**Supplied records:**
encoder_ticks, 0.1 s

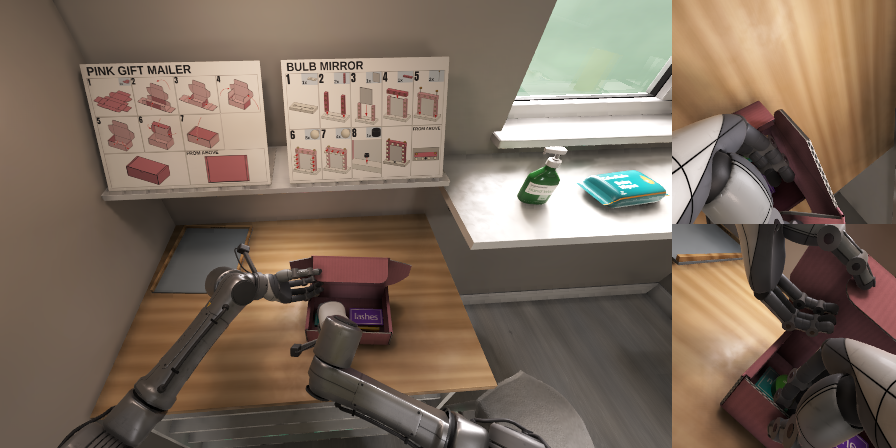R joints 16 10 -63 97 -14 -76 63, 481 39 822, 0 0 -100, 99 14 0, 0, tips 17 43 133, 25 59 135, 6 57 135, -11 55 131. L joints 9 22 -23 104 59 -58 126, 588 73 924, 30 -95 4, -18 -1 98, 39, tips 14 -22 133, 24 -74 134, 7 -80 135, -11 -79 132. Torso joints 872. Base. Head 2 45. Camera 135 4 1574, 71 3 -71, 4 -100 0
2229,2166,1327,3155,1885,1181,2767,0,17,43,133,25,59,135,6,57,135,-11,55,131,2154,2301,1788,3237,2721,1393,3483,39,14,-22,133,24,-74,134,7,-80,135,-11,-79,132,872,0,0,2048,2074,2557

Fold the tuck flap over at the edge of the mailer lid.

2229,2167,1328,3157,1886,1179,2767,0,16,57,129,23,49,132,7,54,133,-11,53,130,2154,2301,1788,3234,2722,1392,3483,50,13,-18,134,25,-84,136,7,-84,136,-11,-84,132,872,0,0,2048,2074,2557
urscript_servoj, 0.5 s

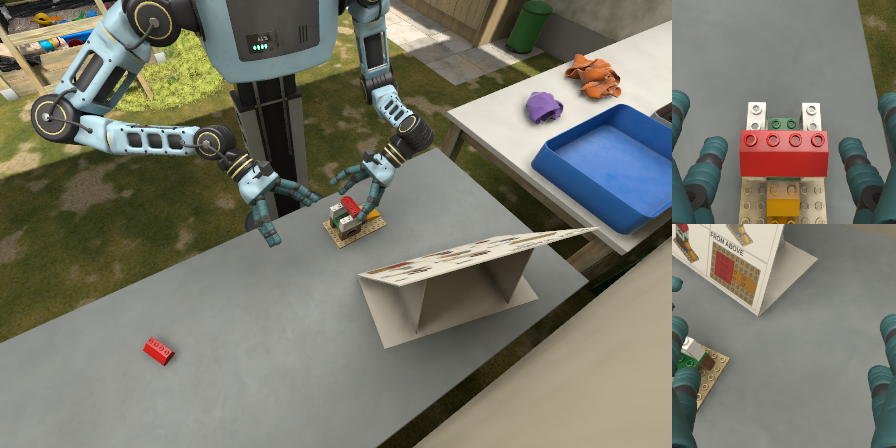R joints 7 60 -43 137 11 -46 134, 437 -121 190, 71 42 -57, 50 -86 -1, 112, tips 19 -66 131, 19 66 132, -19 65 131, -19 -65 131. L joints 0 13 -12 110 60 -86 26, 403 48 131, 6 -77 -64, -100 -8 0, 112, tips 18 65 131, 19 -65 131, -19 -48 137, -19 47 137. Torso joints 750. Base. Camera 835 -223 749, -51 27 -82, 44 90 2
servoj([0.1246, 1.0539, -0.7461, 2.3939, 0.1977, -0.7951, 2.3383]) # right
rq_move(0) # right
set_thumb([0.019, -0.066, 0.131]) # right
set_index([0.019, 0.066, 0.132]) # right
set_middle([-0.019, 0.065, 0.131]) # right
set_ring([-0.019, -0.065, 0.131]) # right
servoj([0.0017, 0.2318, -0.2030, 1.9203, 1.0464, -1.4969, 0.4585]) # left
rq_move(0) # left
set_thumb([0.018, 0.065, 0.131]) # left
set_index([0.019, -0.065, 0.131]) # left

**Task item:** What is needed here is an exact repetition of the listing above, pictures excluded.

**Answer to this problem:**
encoder_ticks, 0.1 s

R joints 16 10 -63 97 -14 -76 63, 481 39 822, 0 0 -100, 99 14 0, 0, tips 17 43 133, 25 59 135, 6 57 135, -11 55 131. L joints 9 22 -23 104 59 -58 126, 588 73 924, 30 -95 4, -18 -1 98, 39, tips 14 -22 133, 24 -74 134, 7 -80 135, -11 -79 132. Torso joints 872. Base. Head 2 45. Camera 135 4 1574, 71 3 -71, 4 -100 0
2229,2166,1327,3155,1885,1181,2767,0,17,43,133,25,59,135,6,57,135,-11,55,131,2154,2301,1788,3237,2721,1393,3483,39,14,-22,133,24,-74,134,7,-80,135,-11,-79,132,872,0,0,2048,2074,2557

Fold the tuck flap over at the edge of the mailer lid.

2229,2167,1328,3157,1886,1179,2767,0,16,57,129,23,49,132,7,54,133,-11,53,130,2154,2301,1788,3234,2722,1392,3483,50,13,-18,134,25,-84,136,7,-84,136,-11,-84,132,872,0,0,2048,2074,2557
urscript_servoj, 0.5 s

R joints 7 60 -43 137 11 -46 134, 437 -121 190, 71 42 -57, 50 -86 -1, 112, tips 19 -66 131, 19 66 132, -19 65 131, -19 -65 131. L joints 0 13 -12 110 60 -86 26, 403 48 131, 6 -77 -64, -100 -8 0, 112, tips 18 65 131, 19 -65 131, -19 -48 137, -19 47 137. Torso joints 750. Base. Camera 835 -223 749, -51 27 -82, 44 90 2
servoj([0.1246, 1.0539, -0.7461, 2.3939, 0.1977, -0.7951, 2.3383]) # right
rq_move(0) # right
set_thumb([0.019, -0.066, 0.131]) # right
set_index([0.019, 0.066, 0.132]) # right
set_middle([-0.019, 0.065, 0.131]) # right
set_ring([-0.019, -0.065, 0.131]) # right
servoj([0.0017, 0.2318, -0.2030, 1.9203, 1.0464, -1.4969, 0.4585]) # left
rq_move(0) # left
set_thumb([0.018, 0.065, 0.131]) # left
set_index([0.019, -0.065, 0.131]) # left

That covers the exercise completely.